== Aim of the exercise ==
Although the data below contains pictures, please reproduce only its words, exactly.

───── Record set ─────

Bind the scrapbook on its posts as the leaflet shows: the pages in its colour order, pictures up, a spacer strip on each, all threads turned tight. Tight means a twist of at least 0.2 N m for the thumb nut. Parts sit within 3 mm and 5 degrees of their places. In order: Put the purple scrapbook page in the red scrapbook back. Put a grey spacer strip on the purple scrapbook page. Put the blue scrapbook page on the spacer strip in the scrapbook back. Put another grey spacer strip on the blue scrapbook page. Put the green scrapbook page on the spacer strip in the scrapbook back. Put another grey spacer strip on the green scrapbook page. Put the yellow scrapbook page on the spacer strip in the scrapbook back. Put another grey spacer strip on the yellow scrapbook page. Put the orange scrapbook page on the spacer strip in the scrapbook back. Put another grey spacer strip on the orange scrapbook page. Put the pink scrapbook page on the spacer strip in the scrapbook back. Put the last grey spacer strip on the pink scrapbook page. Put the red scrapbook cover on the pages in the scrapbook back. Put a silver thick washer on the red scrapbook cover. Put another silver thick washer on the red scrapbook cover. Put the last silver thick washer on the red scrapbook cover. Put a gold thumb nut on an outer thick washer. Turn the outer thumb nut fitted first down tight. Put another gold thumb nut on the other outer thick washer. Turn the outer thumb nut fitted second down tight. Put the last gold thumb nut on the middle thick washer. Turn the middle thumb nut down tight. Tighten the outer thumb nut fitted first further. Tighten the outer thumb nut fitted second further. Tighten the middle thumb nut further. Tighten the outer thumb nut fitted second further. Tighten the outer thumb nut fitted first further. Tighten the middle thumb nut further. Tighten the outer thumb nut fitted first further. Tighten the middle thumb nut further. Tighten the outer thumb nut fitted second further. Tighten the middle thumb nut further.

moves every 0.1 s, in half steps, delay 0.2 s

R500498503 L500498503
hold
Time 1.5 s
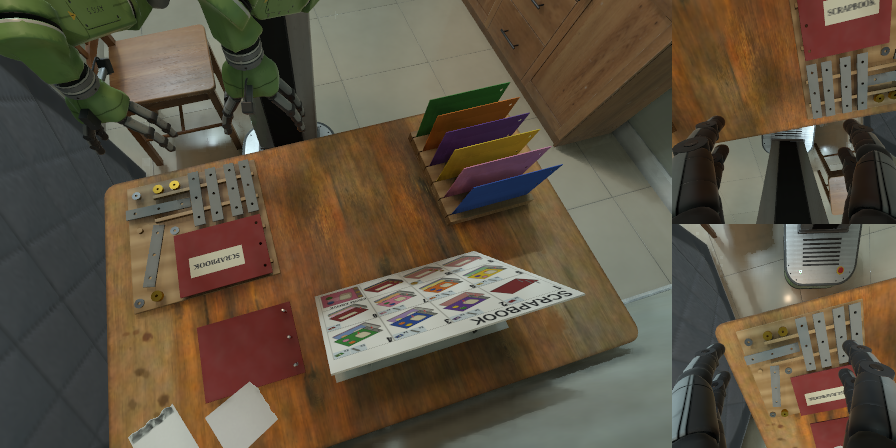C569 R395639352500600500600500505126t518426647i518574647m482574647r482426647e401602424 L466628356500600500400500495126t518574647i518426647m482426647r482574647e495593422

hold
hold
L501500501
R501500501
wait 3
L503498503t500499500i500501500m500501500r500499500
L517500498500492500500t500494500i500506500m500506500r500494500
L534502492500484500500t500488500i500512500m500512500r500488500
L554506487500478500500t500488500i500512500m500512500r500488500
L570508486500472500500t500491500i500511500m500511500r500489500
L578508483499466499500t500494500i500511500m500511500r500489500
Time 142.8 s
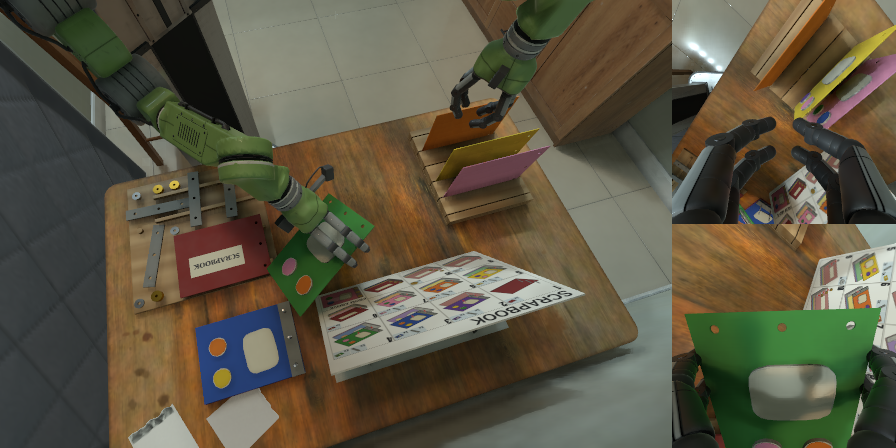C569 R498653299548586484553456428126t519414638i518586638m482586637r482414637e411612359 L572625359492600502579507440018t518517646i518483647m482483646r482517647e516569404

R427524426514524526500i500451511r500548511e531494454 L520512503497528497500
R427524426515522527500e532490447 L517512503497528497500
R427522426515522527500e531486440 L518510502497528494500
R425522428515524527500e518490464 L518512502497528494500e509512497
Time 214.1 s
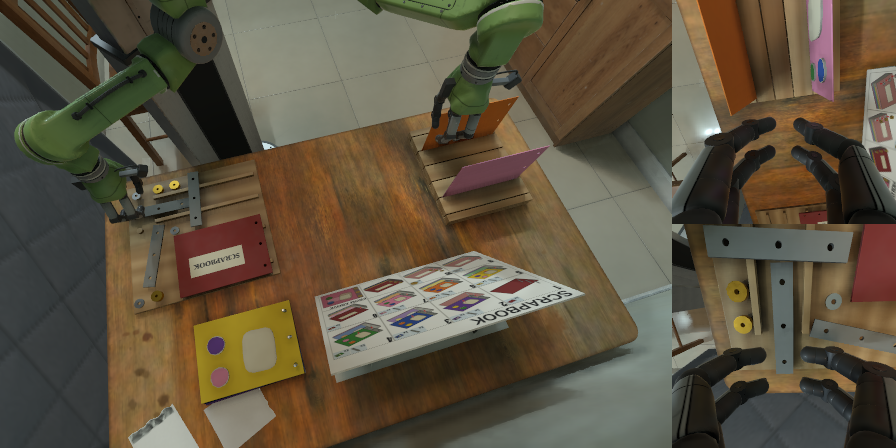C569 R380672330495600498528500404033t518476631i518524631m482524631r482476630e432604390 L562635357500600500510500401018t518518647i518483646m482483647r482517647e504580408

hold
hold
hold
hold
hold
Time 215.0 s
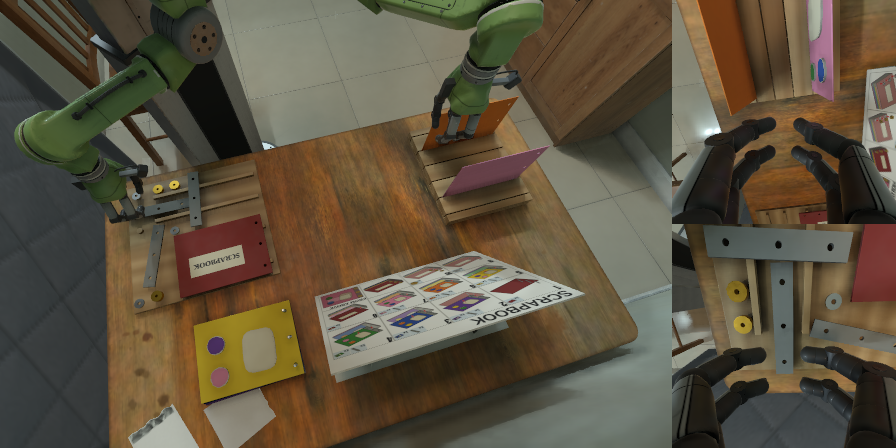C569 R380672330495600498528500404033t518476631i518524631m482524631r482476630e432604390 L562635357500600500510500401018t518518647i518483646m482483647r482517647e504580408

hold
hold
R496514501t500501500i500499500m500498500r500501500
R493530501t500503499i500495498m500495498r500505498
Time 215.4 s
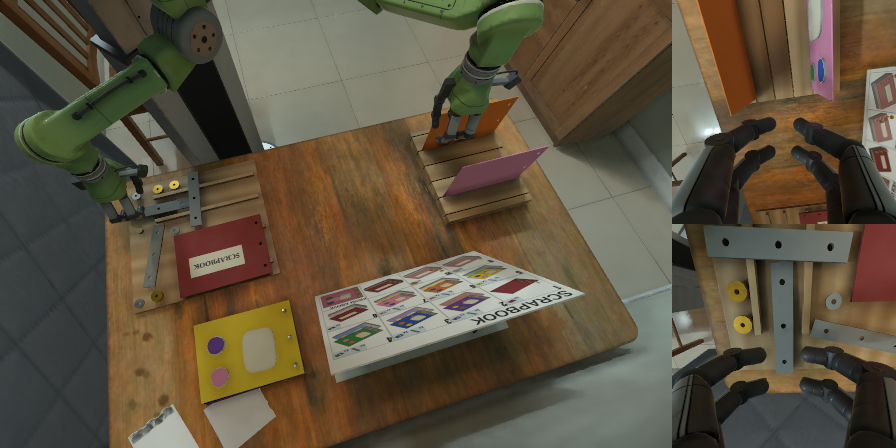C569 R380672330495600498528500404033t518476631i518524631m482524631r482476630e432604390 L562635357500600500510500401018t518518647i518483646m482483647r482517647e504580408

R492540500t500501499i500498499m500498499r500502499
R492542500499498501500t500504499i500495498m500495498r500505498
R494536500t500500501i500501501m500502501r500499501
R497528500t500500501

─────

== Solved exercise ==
Bind the scrapbook on its posts as the leaflet shows: the pages in its colour order, pictures up, a spacer strip on each, all threads turned tight. Tight means a twist of at least 0.2 N m for the thumb nut. Parts sit within 3 mm and 5 degrees of their places. In order: Put the purple scrapbook page in the red scrapbook back. Put a grey spacer strip on the purple scrapbook page. Put the blue scrapbook page on the spacer strip in the scrapbook back. Put another grey spacer strip on the blue scrapbook page. Put the green scrapbook page on the spacer strip in the scrapbook back. Put another grey spacer strip on the green scrapbook page. Put the yellow scrapbook page on the spacer strip in the scrapbook back. Put another grey spacer strip on the yellow scrapbook page. Put the orange scrapbook page on the spacer strip in the scrapbook back. Put another grey spacer strip on the orange scrapbook page. Put the pink scrapbook page on the spacer strip in the scrapbook back. Put the last grey spacer strip on the pink scrapbook page. Put the red scrapbook cover on the pages in the scrapbook back. Put a silver thick washer on the red scrapbook cover. Put another silver thick washer on the red scrapbook cover. Put the last silver thick washer on the red scrapbook cover. Put a gold thumb nut on an outer thick washer. Turn the outer thumb nut fitted first down tight. Put another gold thumb nut on the other outer thick washer. Turn the outer thumb nut fitted second down tight. Put the last gold thumb nut on the middle thick washer. Turn the middle thumb nut down tight. Tighten the outer thumb nut fitted first further. Tighten the outer thumb nut fitted second further. Tighten the middle thumb nut further. Tighten the outer thumb nut fitted second further. Tighten the outer thumb nut fitted first further. Tighten the middle thumb nut further. Tighten the outer thumb nut fitted first further. Tighten the middle thumb nut further. Tighten the outer thumb nut fitted second further. Tighten the middle thumb nut further.

moves every 0.1 s, in half steps, delay 0.2 s

R500498503 L500498503
hold
Time 1.5 s
C569 R395639352500600500600500505126t518426647i518574647m482574647r482426647e401602424 L466628356500600500400500495126t518574647i518426647m482426647r482574647e495593422

hold
hold
L501500501
R501500501
wait 3
L503498503t500499500i500501500m500501500r500499500
L517500498500492500500t500494500i500506500m500506500r500494500
L534502492500484500500t500488500i500512500m500512500r500488500
L554506487500478500500t500488500i500512500m500512500r500488500
L570508486500472500500t500491500i500511500m500511500r500489500
L578508483499466499500t500494500i500511500m500511500r500489500
Time 142.8 s
C569 R498653299548586484553456428126t519414638i518586638m482586637r482414637e411612359 L572625359492600502579507440018t518517646i518483647m482483646r482517647e516569404

R427524426514524526500i500451511r500548511e531494454 L520512503497528497500
R427524426515522527500e532490447 L517512503497528497500
R427522426515522527500e531486440 L518510502497528494500
R425522428515524527500e518490464 L518512502497528494500e509512497
Time 214.1 s
C569 R380672330495600498528500404033t518476631i518524631m482524631r482476630e432604390 L562635357500600500510500401018t518518647i518483646m482483647r482517647e504580408

hold
hold
hold
hold
hold
Time 215.0 s
C569 R380672330495600498528500404033t518476631i518524631m482524631r482476630e432604390 L562635357500600500510500401018t518518647i518483646m482483647r482517647e504580408

hold
hold
R496514501t500501500i500499500m500498500r500501500
R493530501t500503499i500495498m500495498r500505498
Time 215.4 s
C569 R380672330495600498528500404033t518476631i518524631m482524631r482476630e432604390 L562635357500600500510500401018t518518647i518483646m482483647r482517647e504580408

R492540500t500501499i500498499m500498499r500502499
R492542500499498501500t500504499i500495498m500495498r500505498
R494536500t500500501i500501501m500502501r500499501
R497528500t500500501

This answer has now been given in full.